ECS is not a system meant to be used in simulation systems or games with unbounded number of entities (say thousands) in play at one time, where the number of entities is the dominating factor in performance. Entity component systems have a very real, very significant performance cost compared to just simple inheritance or composition, and the decision to use such a large system should not be taken lightly. The cost of using ECS can be ignored when the number of entities is not the primary performance factor on your system. The use case for ECS is legitimized when you have a situation where "I need to be able to get a sword with 10 different elemental types on it and 10 other effects, or some combinations of a very large amounts of effects", not one where "I need to create a building".

This is a problem that not all games have, and given what you've said your problem is, is one you simply don't have. Additionally you can have ECS and not have every entity in your game live inside the ECS framework. Some entities may be inside of ECS, while other, less versatile entities can just be plain entities which exhibit normal inheritance characteristics.
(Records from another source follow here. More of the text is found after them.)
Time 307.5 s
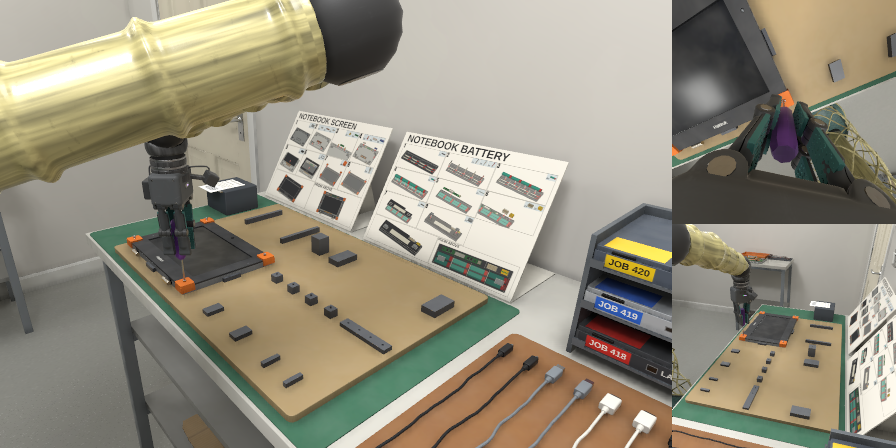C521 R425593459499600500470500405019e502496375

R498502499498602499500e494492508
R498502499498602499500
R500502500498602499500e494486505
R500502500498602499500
Your situation doesn't call for any of this complicated ECS stuff because you have a very small finite amount of entity types and a known configuration for each entity (they don't have dynamic components).
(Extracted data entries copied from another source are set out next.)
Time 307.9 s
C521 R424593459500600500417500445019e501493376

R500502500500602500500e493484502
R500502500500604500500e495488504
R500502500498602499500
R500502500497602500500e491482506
You have stars, planets, planetary system, galaxies. Galaxies contain solar systems, solar systems contain at least one star and 0 to 1 planets.

Stars have certain characteristics, and the list of those characteristics never change (temperature, size, etc...), planets are likewise the same. You don't need ECS to solve this problem, simple OOP design and arrays will solve your problem.

So stay away from ECS for this part of your project, it won't solve your problem, and as you can see from even needing to ask this question, it will just make your life more difficult trying to fit it where it doesn't belong.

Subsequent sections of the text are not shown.